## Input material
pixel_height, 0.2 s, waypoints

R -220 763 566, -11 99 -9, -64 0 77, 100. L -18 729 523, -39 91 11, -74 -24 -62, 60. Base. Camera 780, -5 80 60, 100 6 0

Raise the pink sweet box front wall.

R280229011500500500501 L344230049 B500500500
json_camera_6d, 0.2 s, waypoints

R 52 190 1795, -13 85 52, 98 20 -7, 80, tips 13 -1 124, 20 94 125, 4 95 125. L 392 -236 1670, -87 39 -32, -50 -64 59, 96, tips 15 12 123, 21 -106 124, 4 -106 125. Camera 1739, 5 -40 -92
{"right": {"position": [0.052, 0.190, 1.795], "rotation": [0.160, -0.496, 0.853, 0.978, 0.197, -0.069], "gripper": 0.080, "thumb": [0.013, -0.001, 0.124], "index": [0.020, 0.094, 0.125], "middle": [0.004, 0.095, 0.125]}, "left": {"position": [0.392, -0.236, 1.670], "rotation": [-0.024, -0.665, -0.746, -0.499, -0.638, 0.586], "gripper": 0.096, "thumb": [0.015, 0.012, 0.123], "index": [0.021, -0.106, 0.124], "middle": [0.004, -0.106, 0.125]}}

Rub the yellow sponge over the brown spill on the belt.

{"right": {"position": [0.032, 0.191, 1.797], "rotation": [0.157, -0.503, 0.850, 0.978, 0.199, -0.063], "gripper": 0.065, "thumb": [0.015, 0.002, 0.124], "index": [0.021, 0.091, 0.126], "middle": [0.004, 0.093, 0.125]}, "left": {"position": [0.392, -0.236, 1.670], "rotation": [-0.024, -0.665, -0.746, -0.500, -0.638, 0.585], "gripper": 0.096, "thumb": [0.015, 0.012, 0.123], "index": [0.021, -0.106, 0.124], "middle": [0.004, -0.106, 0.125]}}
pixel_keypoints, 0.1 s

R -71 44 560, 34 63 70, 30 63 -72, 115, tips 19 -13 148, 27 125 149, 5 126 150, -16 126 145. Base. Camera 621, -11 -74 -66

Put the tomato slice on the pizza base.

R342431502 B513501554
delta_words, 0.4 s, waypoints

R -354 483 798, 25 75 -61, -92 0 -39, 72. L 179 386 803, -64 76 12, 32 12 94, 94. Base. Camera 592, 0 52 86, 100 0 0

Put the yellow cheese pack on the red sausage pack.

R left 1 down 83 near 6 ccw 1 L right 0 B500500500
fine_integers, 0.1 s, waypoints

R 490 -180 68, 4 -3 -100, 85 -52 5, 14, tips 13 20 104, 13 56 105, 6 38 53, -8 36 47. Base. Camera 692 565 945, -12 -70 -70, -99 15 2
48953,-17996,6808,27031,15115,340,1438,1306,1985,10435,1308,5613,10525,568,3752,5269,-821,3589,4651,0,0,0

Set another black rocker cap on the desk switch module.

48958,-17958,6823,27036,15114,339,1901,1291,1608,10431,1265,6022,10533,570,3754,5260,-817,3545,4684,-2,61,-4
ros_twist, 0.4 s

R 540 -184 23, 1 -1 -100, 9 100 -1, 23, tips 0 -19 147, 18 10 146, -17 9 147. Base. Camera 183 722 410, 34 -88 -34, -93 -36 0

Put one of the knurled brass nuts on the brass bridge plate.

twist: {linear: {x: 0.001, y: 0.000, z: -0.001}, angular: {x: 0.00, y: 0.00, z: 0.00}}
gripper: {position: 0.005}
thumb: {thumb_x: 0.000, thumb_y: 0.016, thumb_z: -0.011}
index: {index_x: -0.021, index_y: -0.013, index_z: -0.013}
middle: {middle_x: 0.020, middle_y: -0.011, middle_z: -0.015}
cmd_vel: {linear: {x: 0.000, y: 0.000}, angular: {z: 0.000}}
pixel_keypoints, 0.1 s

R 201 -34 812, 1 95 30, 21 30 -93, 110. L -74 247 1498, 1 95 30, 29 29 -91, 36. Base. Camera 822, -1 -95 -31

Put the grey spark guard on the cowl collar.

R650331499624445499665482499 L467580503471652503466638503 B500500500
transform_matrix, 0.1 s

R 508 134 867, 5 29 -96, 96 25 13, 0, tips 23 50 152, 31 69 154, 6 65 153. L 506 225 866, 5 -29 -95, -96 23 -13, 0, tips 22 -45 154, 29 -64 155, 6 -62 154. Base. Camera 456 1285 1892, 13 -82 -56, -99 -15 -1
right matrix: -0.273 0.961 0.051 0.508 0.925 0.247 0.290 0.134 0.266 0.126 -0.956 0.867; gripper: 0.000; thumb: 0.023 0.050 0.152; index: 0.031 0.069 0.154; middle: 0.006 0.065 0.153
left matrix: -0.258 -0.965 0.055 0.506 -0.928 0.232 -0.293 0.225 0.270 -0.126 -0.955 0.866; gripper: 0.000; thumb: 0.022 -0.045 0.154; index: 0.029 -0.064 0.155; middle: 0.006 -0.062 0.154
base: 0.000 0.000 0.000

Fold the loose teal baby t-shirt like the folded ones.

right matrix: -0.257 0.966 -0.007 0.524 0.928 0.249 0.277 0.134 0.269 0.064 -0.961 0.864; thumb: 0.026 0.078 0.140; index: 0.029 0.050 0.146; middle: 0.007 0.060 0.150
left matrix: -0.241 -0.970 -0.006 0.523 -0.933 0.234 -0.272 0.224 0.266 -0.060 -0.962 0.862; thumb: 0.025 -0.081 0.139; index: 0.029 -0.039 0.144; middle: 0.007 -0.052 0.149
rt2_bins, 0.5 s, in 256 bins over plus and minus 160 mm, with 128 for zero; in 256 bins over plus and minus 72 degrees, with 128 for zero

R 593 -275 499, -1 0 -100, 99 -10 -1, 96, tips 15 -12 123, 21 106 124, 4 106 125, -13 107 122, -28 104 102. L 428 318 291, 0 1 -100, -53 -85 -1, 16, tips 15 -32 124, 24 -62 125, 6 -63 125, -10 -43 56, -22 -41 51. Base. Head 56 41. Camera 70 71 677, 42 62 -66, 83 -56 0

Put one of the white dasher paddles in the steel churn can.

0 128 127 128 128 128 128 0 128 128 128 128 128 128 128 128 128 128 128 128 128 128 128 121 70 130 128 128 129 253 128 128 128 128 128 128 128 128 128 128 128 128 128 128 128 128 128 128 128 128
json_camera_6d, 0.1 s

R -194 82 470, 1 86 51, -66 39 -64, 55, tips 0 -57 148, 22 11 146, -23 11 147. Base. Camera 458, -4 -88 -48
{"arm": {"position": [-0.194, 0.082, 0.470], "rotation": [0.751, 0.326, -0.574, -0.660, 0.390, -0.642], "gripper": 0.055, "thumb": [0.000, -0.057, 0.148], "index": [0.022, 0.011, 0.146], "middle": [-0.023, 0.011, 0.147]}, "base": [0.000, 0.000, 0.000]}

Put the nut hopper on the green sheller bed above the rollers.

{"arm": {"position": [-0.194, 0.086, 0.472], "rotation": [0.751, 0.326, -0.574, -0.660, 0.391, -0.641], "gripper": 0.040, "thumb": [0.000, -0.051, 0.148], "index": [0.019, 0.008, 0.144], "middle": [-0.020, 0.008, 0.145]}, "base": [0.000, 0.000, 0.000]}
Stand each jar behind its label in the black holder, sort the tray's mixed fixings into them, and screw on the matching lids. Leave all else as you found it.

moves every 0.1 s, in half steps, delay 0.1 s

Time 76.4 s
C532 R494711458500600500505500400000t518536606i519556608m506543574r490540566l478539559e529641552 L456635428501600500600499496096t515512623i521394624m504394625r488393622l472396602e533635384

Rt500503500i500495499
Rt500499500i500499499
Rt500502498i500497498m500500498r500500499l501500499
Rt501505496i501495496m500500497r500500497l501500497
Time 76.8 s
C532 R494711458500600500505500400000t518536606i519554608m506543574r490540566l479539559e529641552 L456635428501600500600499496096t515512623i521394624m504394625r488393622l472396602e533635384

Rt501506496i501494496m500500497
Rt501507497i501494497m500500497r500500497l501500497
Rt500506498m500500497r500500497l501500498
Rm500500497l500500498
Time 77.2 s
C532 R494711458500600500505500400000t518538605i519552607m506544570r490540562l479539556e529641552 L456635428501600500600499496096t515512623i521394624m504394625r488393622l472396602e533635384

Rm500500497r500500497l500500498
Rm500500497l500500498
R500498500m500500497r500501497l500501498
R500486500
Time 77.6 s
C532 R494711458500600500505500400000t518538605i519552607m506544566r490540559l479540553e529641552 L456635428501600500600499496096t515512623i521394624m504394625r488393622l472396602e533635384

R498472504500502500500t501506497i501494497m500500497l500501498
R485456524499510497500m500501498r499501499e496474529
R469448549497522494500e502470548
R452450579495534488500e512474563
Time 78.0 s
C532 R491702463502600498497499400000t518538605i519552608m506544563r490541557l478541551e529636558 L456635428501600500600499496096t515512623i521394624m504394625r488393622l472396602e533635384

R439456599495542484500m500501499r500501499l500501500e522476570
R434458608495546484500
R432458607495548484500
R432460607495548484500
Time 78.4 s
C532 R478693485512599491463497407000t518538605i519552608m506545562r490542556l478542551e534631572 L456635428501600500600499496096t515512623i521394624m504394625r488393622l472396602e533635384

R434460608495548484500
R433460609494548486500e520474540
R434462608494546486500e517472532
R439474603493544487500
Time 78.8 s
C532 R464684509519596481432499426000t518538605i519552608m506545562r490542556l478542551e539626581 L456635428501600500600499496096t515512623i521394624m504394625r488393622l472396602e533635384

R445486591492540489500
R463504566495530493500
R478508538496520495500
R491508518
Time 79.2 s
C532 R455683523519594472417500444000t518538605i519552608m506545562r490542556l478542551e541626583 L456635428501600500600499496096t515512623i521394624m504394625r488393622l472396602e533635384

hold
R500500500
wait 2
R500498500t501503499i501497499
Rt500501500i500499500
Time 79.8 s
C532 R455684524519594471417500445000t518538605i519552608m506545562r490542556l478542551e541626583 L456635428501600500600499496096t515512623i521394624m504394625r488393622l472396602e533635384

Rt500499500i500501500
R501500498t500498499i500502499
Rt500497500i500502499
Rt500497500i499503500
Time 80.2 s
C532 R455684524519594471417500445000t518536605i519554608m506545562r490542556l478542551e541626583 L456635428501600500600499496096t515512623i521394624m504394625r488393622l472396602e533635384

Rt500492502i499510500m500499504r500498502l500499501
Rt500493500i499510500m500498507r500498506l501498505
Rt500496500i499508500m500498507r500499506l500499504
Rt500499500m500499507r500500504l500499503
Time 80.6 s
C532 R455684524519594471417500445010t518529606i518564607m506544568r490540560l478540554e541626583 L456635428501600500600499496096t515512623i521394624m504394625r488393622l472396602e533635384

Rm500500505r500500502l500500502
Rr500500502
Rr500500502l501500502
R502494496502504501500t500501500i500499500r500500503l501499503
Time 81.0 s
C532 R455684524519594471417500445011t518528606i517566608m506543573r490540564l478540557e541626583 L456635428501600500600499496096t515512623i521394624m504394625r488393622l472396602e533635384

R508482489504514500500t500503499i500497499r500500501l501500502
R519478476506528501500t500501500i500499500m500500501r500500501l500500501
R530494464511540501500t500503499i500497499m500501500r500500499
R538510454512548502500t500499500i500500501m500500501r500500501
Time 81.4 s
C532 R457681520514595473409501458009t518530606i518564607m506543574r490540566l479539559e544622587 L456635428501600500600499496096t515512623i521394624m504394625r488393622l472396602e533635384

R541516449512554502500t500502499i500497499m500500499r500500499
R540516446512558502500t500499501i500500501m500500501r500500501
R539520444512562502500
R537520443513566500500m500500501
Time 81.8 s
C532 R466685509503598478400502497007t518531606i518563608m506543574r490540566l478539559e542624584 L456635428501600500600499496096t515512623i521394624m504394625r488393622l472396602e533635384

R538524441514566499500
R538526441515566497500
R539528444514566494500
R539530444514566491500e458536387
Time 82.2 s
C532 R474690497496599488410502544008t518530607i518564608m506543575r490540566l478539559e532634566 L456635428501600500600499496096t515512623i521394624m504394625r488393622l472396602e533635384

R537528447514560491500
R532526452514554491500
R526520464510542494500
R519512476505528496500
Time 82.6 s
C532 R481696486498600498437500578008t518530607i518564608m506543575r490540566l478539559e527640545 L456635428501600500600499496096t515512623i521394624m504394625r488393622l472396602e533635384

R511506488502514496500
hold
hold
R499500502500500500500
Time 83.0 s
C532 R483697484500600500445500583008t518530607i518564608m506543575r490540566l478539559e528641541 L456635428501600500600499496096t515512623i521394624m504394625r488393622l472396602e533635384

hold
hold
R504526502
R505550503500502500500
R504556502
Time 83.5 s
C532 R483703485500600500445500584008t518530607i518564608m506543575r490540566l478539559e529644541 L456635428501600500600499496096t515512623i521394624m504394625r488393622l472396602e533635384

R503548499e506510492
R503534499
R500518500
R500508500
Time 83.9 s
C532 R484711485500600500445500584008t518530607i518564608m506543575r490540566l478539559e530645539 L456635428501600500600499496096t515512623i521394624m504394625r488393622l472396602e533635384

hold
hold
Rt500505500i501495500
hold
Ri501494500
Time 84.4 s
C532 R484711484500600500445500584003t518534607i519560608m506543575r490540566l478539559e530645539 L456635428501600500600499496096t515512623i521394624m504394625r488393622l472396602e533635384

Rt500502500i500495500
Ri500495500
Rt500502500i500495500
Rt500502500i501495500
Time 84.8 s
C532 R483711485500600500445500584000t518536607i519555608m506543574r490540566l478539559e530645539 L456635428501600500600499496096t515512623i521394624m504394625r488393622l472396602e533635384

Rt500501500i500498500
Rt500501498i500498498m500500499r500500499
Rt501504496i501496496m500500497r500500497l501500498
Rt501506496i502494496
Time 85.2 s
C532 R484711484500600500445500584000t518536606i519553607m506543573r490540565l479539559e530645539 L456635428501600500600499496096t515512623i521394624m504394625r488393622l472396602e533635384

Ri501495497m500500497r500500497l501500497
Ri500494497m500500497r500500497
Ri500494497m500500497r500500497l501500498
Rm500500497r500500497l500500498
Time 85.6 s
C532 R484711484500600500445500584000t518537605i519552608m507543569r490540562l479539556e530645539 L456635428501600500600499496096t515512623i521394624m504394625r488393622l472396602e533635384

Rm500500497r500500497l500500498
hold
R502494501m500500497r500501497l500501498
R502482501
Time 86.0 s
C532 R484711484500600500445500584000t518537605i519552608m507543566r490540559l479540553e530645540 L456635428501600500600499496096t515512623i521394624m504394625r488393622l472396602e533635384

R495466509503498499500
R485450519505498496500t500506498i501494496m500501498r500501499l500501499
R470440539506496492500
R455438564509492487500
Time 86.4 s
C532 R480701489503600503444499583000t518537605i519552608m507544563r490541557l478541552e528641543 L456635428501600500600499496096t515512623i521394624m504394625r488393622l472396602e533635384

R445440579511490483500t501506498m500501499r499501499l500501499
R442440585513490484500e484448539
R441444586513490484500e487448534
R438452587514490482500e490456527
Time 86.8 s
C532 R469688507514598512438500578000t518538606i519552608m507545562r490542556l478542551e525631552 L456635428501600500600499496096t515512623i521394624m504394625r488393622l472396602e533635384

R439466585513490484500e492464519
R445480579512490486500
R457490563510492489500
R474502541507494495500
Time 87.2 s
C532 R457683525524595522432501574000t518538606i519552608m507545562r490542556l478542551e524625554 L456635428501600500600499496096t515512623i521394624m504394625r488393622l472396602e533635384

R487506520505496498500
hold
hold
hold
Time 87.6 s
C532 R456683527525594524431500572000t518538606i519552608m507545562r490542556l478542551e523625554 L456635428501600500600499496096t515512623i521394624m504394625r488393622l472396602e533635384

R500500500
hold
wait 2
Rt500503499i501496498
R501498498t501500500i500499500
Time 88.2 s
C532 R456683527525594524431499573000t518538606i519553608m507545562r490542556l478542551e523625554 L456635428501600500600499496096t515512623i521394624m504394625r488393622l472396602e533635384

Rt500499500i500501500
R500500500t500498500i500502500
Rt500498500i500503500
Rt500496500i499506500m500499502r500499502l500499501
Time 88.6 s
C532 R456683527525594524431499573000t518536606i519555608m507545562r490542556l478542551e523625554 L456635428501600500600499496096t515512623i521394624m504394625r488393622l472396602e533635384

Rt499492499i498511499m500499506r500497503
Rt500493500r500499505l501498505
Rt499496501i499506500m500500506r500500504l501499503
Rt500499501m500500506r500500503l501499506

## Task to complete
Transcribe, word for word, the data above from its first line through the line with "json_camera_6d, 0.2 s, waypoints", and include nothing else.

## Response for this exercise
pixel_height, 0.2 s, waypoints

R -220 763 566, -11 99 -9, -64 0 77, 100. L -18 729 523, -39 91 11, -74 -24 -62, 60. Base. Camera 780, -5 80 60, 100 6 0

Raise the pink sweet box front wall.

R280229011500500500501 L344230049 B500500500
json_camera_6d, 0.2 s, waypoints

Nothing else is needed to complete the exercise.